Comment by milesrout
18 days ago
If you ask peolle whether they're stressed of course they say they are. But they are objectively living in less stressful times than parents in the years in which young men were sent off to die in the trenches, but their younger siblings and young children still got better educations than kids are getting today. So maybe self-reported parental stress isn't actually the issue. Maybe we need to accept the issue is low standards at every level of education and teachers being unwilling to teach basic grammar, spelling, arithmetic, etc. because they are seen as "old fashioned"?
If the standards are high, and cohorts can't meet them because they are setup to fail, what will we do then? If we already don't have sufficient resources for folks to meet the bar at scale, there will be nothing for those who need help over the hurdle (remedial help), correct? It's not the fault of the fish when you ask it to climb a tree and it can't. Unreasonable expectations, and all that.
I am fairly confident nothing is going to change (we are not going to suddenly enable parents more time to be involved parents [1], fund K-12 at appropriate levels (federal gov destroying education funding systems [2], etc) and the winning move is to convince young people to not have kids versus telling parents and students they aren't trying hard enough while we give them scant resources and support, based on all available information. Shades of the US parent version of the Kobayashi Maru or War Games ("The only winning move is not to play.").

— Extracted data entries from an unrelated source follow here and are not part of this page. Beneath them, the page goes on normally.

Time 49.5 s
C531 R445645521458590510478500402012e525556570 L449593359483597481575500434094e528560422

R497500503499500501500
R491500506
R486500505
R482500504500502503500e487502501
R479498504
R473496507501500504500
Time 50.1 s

If you think the problem is teachers or parents in a vacuum, you have not consumed enough data. These are systems problems.

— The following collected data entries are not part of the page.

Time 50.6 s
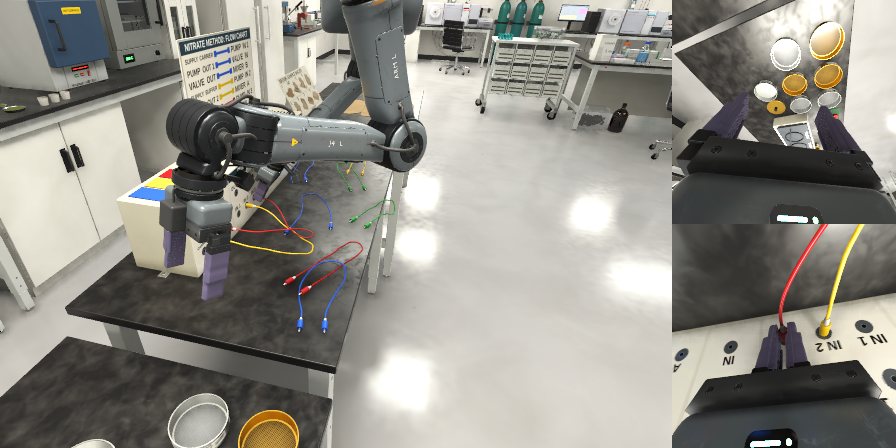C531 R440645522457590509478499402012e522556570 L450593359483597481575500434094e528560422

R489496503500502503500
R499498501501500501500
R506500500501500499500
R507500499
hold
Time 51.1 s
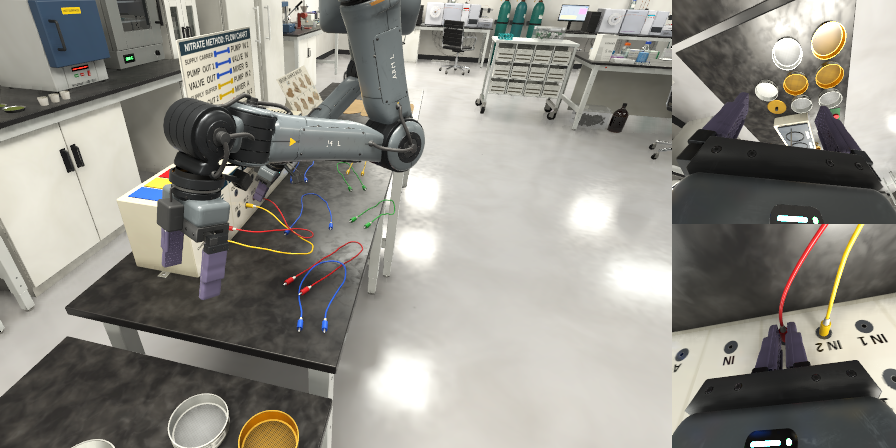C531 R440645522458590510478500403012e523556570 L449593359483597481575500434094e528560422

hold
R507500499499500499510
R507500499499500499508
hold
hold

[1] https://www.nytimes.com/interactive/2020/03/06/opinion/worki...
[2] https://usafacts.org/answers/what-percentage-of-public-schoo...
The people who lived through those times in the trenches tend to pass down their stress to their children if it's not adequately addressed first. Then they get told that because they have it better than their parents, their stress is irrelevant and they need to forge on regardless.
I think this is a multifaceted problem more complicated than just runaway stress, the state of education, or addictive technology. All of these systems feed back into each other to create a perfect storm.